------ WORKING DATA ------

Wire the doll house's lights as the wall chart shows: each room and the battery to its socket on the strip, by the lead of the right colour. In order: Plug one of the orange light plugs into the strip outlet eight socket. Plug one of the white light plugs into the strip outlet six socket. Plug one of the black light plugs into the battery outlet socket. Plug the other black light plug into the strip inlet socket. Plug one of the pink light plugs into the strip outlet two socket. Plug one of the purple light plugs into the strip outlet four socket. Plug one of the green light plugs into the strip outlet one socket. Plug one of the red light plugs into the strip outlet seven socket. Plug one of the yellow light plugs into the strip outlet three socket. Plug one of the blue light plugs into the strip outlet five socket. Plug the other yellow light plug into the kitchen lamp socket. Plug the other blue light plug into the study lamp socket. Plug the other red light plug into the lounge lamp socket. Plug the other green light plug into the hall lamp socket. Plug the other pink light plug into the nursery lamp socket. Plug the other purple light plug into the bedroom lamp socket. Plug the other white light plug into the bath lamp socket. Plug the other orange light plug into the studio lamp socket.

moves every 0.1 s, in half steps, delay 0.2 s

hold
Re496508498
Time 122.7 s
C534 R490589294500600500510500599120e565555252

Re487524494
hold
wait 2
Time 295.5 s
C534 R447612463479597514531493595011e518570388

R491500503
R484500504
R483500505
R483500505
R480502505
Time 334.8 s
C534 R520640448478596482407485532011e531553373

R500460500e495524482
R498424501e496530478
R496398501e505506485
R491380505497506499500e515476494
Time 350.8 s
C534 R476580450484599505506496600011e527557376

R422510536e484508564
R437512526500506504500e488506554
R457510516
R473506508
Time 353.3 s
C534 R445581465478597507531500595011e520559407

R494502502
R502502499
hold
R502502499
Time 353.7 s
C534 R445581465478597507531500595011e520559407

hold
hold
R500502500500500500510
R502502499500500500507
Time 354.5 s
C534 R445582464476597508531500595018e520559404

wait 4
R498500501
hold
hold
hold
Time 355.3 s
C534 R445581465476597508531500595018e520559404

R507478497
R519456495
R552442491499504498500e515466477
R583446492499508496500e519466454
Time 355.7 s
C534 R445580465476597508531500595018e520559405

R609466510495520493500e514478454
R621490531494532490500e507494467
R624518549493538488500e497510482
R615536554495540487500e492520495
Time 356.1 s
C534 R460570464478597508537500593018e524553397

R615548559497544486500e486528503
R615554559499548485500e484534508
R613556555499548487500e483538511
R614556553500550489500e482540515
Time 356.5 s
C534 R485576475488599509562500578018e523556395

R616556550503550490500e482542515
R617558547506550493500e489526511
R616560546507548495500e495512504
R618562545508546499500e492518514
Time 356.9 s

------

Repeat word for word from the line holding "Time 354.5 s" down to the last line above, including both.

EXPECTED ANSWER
Time 354.5 s
C534 R445582464476597508531500595018e520559404

wait 4
R498500501
hold
hold
hold
Time 355.3 s
C534 R445581465476597508531500595018e520559404

R507478497
R519456495
R552442491499504498500e515466477
R583446492499508496500e519466454
Time 355.7 s
C534 R445580465476597508531500595018e520559405

R609466510495520493500e514478454
R621490531494532490500e507494467
R624518549493538488500e497510482
R615536554495540487500e492520495
Time 356.1 s
C534 R460570464478597508537500593018e524553397

R615548559497544486500e486528503
R615554559499548485500e484534508
R613556555499548487500e483538511
R614556553500550489500e482540515
Time 356.5 s
C534 R485576475488599509562500578018e523556395

R616556550503550490500e482542515
R617558547506550493500e489526511
R616560546507548495500e495512504
R618562545508546499500e492518514
Time 356.9 s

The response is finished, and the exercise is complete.